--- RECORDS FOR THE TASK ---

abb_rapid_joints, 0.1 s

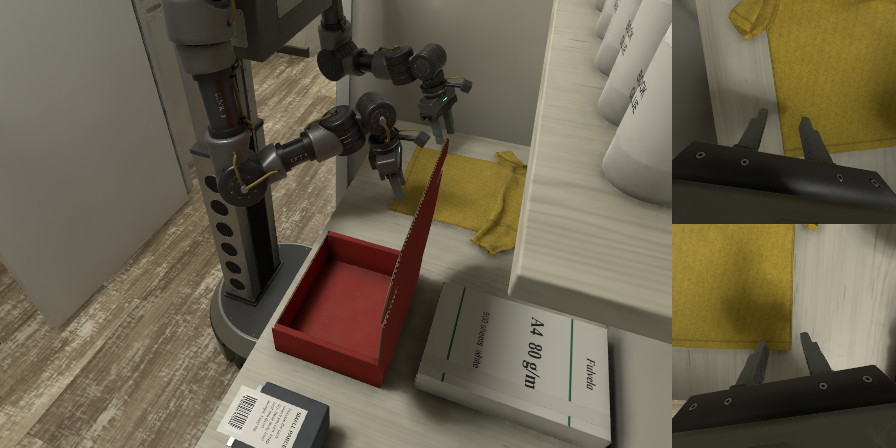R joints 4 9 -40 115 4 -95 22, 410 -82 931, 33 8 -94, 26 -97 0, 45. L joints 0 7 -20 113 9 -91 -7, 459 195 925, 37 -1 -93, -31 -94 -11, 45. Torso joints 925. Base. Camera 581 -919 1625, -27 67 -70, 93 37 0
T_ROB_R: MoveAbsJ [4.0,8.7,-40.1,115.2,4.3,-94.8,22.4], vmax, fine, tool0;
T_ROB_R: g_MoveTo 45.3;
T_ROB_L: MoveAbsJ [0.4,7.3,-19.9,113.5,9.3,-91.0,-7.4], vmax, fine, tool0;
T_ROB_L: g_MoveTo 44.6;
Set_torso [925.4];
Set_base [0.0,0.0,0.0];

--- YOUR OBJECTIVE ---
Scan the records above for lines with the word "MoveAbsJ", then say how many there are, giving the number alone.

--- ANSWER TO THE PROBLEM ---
2